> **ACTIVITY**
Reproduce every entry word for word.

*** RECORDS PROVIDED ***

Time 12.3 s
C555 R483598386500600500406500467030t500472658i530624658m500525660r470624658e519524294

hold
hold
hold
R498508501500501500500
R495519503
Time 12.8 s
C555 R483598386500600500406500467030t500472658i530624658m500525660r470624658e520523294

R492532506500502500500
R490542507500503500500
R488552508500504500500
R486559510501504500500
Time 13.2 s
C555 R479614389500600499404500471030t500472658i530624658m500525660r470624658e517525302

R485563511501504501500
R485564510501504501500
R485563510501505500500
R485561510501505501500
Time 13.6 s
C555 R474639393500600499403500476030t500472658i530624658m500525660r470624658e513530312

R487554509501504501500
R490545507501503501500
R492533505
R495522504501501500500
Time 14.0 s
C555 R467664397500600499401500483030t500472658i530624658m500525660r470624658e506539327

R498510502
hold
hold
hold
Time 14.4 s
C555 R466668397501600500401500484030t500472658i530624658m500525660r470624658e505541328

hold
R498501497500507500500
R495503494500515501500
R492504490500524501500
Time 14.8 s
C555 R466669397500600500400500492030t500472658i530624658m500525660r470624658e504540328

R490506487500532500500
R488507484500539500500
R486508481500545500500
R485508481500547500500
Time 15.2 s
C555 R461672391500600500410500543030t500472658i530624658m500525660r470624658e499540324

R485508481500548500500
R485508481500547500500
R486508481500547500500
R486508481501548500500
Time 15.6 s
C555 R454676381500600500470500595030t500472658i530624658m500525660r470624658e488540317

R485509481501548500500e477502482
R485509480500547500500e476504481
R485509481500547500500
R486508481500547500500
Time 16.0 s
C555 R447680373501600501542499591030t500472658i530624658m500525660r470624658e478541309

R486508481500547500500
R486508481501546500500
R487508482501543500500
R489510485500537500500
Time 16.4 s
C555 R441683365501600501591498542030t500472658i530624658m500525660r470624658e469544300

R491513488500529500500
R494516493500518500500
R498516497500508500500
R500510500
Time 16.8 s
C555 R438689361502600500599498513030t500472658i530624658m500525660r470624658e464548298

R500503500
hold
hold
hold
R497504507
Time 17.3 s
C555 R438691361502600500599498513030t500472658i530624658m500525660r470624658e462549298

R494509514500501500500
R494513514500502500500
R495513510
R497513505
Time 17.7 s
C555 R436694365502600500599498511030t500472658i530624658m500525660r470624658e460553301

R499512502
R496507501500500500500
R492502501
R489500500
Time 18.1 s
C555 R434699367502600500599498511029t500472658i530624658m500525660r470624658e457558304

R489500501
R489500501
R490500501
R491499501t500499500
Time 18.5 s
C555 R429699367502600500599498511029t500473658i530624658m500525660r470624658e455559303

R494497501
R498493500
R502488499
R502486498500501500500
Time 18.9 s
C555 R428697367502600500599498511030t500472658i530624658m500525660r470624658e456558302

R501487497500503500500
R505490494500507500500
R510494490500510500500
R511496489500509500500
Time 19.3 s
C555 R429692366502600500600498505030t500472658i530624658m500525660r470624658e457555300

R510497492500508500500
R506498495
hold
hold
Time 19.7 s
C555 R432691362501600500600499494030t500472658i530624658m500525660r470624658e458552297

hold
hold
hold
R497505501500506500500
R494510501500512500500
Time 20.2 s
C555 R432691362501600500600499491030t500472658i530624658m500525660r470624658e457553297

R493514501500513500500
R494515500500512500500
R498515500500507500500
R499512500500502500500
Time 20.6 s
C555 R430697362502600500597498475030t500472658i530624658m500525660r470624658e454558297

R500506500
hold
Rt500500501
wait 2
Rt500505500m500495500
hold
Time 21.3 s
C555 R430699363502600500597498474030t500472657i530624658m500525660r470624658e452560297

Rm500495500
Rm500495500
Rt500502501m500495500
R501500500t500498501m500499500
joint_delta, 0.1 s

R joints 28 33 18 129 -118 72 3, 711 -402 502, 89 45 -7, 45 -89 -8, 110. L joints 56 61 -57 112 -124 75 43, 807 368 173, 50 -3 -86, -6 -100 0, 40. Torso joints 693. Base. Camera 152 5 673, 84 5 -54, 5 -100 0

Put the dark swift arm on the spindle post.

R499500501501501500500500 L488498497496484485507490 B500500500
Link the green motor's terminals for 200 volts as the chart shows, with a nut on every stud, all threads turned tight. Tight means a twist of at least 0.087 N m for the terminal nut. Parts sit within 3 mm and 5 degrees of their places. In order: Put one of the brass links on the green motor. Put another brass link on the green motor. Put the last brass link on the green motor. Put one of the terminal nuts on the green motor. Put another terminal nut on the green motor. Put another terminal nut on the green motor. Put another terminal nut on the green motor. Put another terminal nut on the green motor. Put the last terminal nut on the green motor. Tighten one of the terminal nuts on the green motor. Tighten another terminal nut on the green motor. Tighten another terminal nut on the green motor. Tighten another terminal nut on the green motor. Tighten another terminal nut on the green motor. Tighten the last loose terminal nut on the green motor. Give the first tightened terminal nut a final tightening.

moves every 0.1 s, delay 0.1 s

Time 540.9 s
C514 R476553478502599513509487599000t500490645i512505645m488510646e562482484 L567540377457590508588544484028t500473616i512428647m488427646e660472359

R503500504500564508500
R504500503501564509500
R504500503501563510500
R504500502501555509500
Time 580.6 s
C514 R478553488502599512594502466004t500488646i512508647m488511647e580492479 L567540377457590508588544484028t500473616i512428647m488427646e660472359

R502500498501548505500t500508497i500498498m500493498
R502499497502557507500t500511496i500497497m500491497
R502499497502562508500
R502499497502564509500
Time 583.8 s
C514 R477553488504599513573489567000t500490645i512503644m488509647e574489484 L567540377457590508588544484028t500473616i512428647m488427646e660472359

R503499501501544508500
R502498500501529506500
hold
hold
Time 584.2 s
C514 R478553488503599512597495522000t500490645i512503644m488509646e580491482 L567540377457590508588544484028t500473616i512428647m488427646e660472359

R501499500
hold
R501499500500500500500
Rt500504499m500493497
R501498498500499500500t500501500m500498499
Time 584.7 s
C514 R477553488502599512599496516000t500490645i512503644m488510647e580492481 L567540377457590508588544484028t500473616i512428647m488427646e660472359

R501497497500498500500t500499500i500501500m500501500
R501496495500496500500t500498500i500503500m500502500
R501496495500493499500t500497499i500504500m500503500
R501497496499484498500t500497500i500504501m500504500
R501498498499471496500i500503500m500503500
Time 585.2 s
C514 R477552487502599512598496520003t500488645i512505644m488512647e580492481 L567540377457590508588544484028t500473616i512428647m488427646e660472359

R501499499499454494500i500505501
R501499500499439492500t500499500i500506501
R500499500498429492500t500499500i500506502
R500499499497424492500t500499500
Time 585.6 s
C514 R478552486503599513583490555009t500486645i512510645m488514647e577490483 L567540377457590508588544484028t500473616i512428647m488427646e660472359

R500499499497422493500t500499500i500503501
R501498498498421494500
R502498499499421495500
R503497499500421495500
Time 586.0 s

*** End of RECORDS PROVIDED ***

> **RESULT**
Time 12.3 s
C555 R483598386500600500406500467030t500472658i530624658m500525660r470624658e519524294

hold
hold
hold
R498508501500501500500
R495519503
Time 12.8 s
C555 R483598386500600500406500467030t500472658i530624658m500525660r470624658e520523294

R492532506500502500500
R490542507500503500500
R488552508500504500500
R486559510501504500500
Time 13.2 s
C555 R479614389500600499404500471030t500472658i530624658m500525660r470624658e517525302

R485563511501504501500
R485564510501504501500
R485563510501505500500
R485561510501505501500
Time 13.6 s
C555 R474639393500600499403500476030t500472658i530624658m500525660r470624658e513530312

R487554509501504501500
R490545507501503501500
R492533505
R495522504501501500500
Time 14.0 s
C555 R467664397500600499401500483030t500472658i530624658m500525660r470624658e506539327

R498510502
hold
hold
hold
Time 14.4 s
C555 R466668397501600500401500484030t500472658i530624658m500525660r470624658e505541328

hold
R498501497500507500500
R495503494500515501500
R492504490500524501500
Time 14.8 s
C555 R466669397500600500400500492030t500472658i530624658m500525660r470624658e504540328

R490506487500532500500
R488507484500539500500
R486508481500545500500
R485508481500547500500
Time 15.2 s
C555 R461672391500600500410500543030t500472658i530624658m500525660r470624658e499540324

R485508481500548500500
R485508481500547500500
R486508481500547500500
R486508481501548500500
Time 15.6 s
C555 R454676381500600500470500595030t500472658i530624658m500525660r470624658e488540317

R485509481501548500500e477502482
R485509480500547500500e476504481
R485509481500547500500
R486508481500547500500
Time 16.0 s
C555 R447680373501600501542499591030t500472658i530624658m500525660r470624658e478541309

R486508481500547500500
R486508481501546500500
R487508482501543500500
R489510485500537500500
Time 16.4 s
C555 R441683365501600501591498542030t500472658i530624658m500525660r470624658e469544300

R491513488500529500500
R494516493500518500500
R498516497500508500500
R500510500
Time 16.8 s
C555 R438689361502600500599498513030t500472658i530624658m500525660r470624658e464548298

R500503500
hold
hold
hold
R497504507
Time 17.3 s
C555 R438691361502600500599498513030t500472658i530624658m500525660r470624658e462549298

R494509514500501500500
R494513514500502500500
R495513510
R497513505
Time 17.7 s
C555 R436694365502600500599498511030t500472658i530624658m500525660r470624658e460553301

R499512502
R496507501500500500500
R492502501
R489500500
Time 18.1 s
C555 R434699367502600500599498511029t500472658i530624658m500525660r470624658e457558304

R489500501
R489500501
R490500501
R491499501t500499500
Time 18.5 s
C555 R429699367502600500599498511029t500473658i530624658m500525660r470624658e455559303

R494497501
R498493500
R502488499
R502486498500501500500
Time 18.9 s
C555 R428697367502600500599498511030t500472658i530624658m500525660r470624658e456558302

R501487497500503500500
R505490494500507500500
R510494490500510500500
R511496489500509500500
Time 19.3 s
C555 R429692366502600500600498505030t500472658i530624658m500525660r470624658e457555300

R510497492500508500500
R506498495
hold
hold
Time 19.7 s
C555 R432691362501600500600499494030t500472658i530624658m500525660r470624658e458552297

hold
hold
hold
R497505501500506500500
R494510501500512500500
Time 20.2 s
C555 R432691362501600500600499491030t500472658i530624658m500525660r470624658e457553297

R493514501500513500500
R494515500500512500500
R498515500500507500500
R499512500500502500500
Time 20.6 s
C555 R430697362502600500597498475030t500472658i530624658m500525660r470624658e454558297

R500506500
hold
Rt500500501
wait 2
Rt500505500m500495500
hold
Time 21.3 s
C555 R430699363502600500597498474030t500472657i530624658m500525660r470624658e452560297

Rm500495500
Rm500495500
Rt500502501m500495500
R501500500t500498501m500499500
joint_delta, 0.1 s

R joints 28 33 18 129 -118 72 3, 711 -402 502, 89 45 -7, 45 -89 -8, 110. L joints 56 61 -57 112 -124 75 43, 807 368 173, 50 -3 -86, -6 -100 0, 40. Torso joints 693. Base. Camera 152 5 673, 84 5 -54, 5 -100 0

Put the dark swift arm on the spindle post.

R499500501501501500500500 L488498497496484485507490 B500500500
Link the green motor's terminals for 200 volts as the chart shows, with a nut on every stud, all threads turned tight. Tight means a twist of at least 0.087 N m for the terminal nut. Parts sit within 3 mm and 5 degrees of their places. In order: Put one of the brass links on the green motor. Put another brass link on the green motor. Put the last brass link on the green motor. Put one of the terminal nuts on the green motor. Put another terminal nut on the green motor. Put another terminal nut on the green motor. Put another terminal nut on the green motor. Put another terminal nut on the green motor. Put the last terminal nut on the green motor. Tighten one of the terminal nuts on the green motor. Tighten another terminal nut on the green motor. Tighten another terminal nut on the green motor. Tighten another terminal nut on the green motor. Tighten another terminal nut on the green motor. Tighten the last loose terminal nut on the green motor. Give the first tightened terminal nut a final tightening.

moves every 0.1 s, delay 0.1 s

Time 540.9 s
C514 R476553478502599513509487599000t500490645i512505645m488510646e562482484 L567540377457590508588544484028t500473616i512428647m488427646e660472359

R503500504500564508500
R504500503501564509500
R504500503501563510500
R504500502501555509500
Time 580.6 s
C514 R478553488502599512594502466004t500488646i512508647m488511647e580492479 L567540377457590508588544484028t500473616i512428647m488427646e660472359

R502500498501548505500t500508497i500498498m500493498
R502499497502557507500t500511496i500497497m500491497
R502499497502562508500
R502499497502564509500
Time 583.8 s
C514 R477553488504599513573489567000t500490645i512503644m488509647e574489484 L567540377457590508588544484028t500473616i512428647m488427646e660472359

R503499501501544508500
R502498500501529506500
hold
hold
Time 584.2 s
C514 R478553488503599512597495522000t500490645i512503644m488509646e580491482 L567540377457590508588544484028t500473616i512428647m488427646e660472359

R501499500
hold
R501499500500500500500
Rt500504499m500493497
R501498498500499500500t500501500m500498499
Time 584.7 s
C514 R477553488502599512599496516000t500490645i512503644m488510647e580492481 L567540377457590508588544484028t500473616i512428647m488427646e660472359

R501497497500498500500t500499500i500501500m500501500
R501496495500496500500t500498500i500503500m500502500
R501496495500493499500t500497499i500504500m500503500
R501497496499484498500t500497500i500504501m500504500
R501498498499471496500i500503500m500503500
Time 585.2 s
C514 R477552487502599512598496520003t500488645i512505644m488512647e580492481 L567540377457590508588544484028t500473616i512428647m488427646e660472359

R501499499499454494500i500505501
R501499500499439492500t500499500i500506501
R500499500498429492500t500499500i500506502
R500499499497424492500t500499500
Time 585.6 s
C514 R478552486503599513583490555009t500486645i512510645m488514647e577490483 L567540377457590508588544484028t500473616i512428647m488427646e660472359

R500499499497422493500t500499500i500503501
R501498498498421494500
R502498499499421495500
R503497499500421495500
Time 586.0 s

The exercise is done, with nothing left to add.